I agree, but I was referring more to the reset signal distribution on a
board rather than inside an FPGA.

I understand, but noise still can upset a sync reset. This is just not
a workable solution to noise.

OK, it doesn't 'hurt', but it doesn't 'help' either in the sense that
both approaches would meet the exact same requirements of the
functional specification for that part.

I don't agree. By globally resetting the device, you have handled all
FFs so that if your requirement misses one, you don't find out about it
after the unit is in the field.

Inside the FPGA it doesn't matter since if you discover something that
you now realize needs to be reset you re-route and get a new file. Not
routing it to a part on a board and then discovering you need it is a
bit more of an issue. Resolving that issue by routing reset to every
part and then using it asynchronously is where problems have come up
when there are a lot of parts on the board.

The question is when do you find out about the missing reset? It is
easy for this sort of thing to slip totally through testing and only
show up in the users's hands.

If it's a red herring than I can safely say that I have slayed several
red herrings over my career...but actually not many of late....not
since a certain couple designers moved on to to greener pastures to be
brutally honest.

I assume you mean board designers who were not producing quiet boards?

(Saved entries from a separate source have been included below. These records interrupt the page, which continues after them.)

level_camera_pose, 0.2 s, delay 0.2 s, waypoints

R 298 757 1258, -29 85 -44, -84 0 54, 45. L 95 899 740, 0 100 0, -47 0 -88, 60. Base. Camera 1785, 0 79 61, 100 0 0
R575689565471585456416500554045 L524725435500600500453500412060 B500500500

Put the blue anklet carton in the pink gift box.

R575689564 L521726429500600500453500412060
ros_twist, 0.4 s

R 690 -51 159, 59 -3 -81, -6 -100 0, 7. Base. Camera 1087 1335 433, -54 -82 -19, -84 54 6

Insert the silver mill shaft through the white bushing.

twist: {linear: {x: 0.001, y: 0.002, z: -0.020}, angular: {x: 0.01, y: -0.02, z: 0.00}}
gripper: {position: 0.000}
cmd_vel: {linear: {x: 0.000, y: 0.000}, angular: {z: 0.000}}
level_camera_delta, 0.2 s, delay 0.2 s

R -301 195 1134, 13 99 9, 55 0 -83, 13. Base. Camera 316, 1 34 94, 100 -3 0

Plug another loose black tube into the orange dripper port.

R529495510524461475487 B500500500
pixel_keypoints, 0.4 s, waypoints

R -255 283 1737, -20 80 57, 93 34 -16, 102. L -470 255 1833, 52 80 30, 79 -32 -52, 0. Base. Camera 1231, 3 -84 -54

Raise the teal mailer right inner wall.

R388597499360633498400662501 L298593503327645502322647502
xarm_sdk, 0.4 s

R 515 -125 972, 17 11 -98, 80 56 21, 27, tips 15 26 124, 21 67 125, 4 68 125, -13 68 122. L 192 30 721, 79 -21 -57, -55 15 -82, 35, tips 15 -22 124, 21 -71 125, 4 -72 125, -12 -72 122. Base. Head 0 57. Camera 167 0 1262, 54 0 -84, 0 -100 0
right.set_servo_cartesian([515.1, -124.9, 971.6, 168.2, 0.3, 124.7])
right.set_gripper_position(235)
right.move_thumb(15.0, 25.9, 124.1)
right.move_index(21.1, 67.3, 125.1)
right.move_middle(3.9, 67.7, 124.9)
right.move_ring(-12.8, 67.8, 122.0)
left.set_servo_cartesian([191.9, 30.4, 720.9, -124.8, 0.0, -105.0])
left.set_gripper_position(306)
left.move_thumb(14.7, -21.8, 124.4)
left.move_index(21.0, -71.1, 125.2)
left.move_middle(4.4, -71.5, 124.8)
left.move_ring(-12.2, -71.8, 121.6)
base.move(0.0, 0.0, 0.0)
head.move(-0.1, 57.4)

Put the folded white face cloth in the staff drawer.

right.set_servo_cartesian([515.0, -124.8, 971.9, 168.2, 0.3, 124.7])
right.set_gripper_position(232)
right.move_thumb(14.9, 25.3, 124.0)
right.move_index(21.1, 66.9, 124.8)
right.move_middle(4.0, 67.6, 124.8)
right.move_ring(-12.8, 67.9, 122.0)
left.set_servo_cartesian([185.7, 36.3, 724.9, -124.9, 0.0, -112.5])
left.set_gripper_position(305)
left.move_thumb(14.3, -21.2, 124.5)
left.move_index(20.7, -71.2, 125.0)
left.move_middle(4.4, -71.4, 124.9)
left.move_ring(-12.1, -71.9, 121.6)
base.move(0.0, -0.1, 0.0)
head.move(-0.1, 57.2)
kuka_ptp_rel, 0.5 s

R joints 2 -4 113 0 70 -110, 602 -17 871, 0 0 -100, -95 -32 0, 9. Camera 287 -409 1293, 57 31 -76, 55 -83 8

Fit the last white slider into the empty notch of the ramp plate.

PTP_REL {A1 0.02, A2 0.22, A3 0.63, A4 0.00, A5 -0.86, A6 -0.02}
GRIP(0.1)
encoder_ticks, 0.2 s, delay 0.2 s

Maybe. But remember the scenario when you're brought in to fix a
problem with an existing board that you trace back to some issue with
reset. In that situation, a programmable logic change is more likely
the more cost effective solution.

I am in a fairly long thread in comp.arch.embedded about how to design
boards so that you don't have SI and EMI issues. I think this sort of
problem should be dealt with before you make the board, not after it is
in the field. Too many engineers learn to cover their butts rather
than to produce good designs. I am tired of working that way and not
really knowing if my design will work before it is shipped. The one
universal rule I learned very early on is that you can not prove a
product works correctly by testing. It has to be designed to work
correctly by using design methods based on understanding what you are
doing. I have never seen a board noise issue that could be fixed by an
FPGA design change.
 
K

KJ

rickman said:
I don't know exactly what you mean by fanout. If a sync reset has to
go to 100 FFs, then there is nothing you can do to tell the fitter to
change that.
Yes you can. If for example, the timing analysis failed because of
reset then you can tell the fitter to limit fanout to say, 20. Then
what the fitter would do is replicate the flip flop that generates the
reset signal so that there are 5 of them and distribute those 5
(logically identical) resets to those 100 loads.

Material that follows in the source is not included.